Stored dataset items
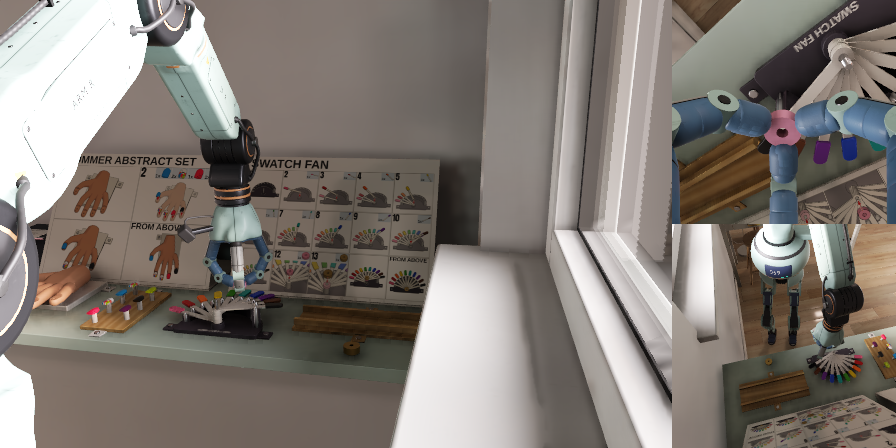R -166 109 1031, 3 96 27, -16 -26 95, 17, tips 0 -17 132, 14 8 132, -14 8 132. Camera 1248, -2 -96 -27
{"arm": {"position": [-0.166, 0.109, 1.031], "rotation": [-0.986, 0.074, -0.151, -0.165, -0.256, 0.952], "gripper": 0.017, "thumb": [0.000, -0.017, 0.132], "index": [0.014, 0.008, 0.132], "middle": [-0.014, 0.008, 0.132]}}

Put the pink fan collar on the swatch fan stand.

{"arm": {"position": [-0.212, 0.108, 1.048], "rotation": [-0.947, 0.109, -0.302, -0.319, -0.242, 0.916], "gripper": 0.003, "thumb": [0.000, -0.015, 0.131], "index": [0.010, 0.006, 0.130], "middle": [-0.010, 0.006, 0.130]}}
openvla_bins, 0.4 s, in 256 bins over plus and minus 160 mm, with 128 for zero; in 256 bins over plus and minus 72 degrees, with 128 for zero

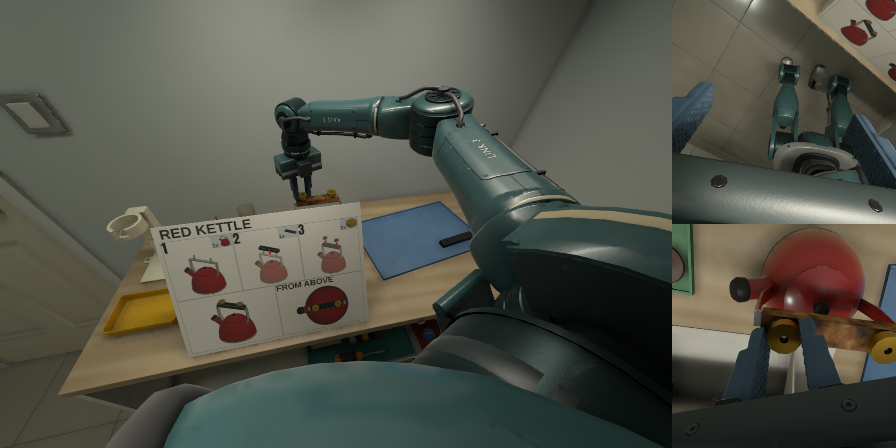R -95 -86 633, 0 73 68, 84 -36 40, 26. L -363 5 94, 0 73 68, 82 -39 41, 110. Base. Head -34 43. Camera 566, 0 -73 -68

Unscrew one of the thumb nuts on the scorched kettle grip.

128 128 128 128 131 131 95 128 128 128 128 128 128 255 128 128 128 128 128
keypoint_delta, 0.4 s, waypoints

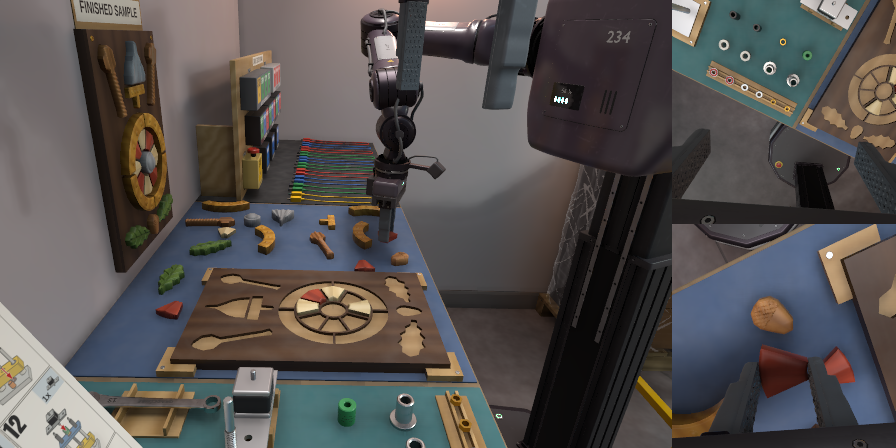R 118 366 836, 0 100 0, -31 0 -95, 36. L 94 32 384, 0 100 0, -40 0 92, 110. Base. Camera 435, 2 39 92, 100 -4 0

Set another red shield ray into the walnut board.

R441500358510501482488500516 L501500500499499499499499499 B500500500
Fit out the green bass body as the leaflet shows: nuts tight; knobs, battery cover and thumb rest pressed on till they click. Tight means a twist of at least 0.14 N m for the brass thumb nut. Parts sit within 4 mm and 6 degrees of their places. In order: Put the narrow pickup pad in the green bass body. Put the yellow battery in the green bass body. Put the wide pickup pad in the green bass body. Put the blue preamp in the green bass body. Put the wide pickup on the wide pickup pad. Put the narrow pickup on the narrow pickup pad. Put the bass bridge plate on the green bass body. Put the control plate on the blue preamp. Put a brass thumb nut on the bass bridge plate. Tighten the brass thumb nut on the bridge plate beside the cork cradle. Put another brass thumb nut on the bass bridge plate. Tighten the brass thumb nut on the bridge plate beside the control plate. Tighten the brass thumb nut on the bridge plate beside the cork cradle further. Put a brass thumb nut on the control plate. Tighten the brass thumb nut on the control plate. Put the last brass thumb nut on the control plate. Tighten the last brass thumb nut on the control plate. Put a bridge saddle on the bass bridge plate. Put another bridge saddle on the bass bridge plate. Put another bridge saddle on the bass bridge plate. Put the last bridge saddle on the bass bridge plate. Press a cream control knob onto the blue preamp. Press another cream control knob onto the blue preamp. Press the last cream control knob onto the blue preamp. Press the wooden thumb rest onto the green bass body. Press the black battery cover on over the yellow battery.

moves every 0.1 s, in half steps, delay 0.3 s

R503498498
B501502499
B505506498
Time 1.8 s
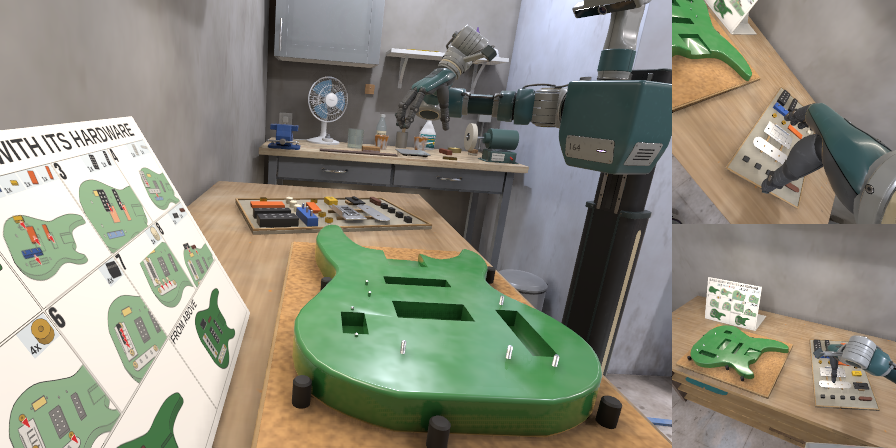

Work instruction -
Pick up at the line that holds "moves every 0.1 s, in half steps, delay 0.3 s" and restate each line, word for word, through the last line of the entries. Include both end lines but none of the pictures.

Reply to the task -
moves every 0.1 s, in half steps, delay 0.3 s

R503498498
B501502499
B505506498
Time 1.8 s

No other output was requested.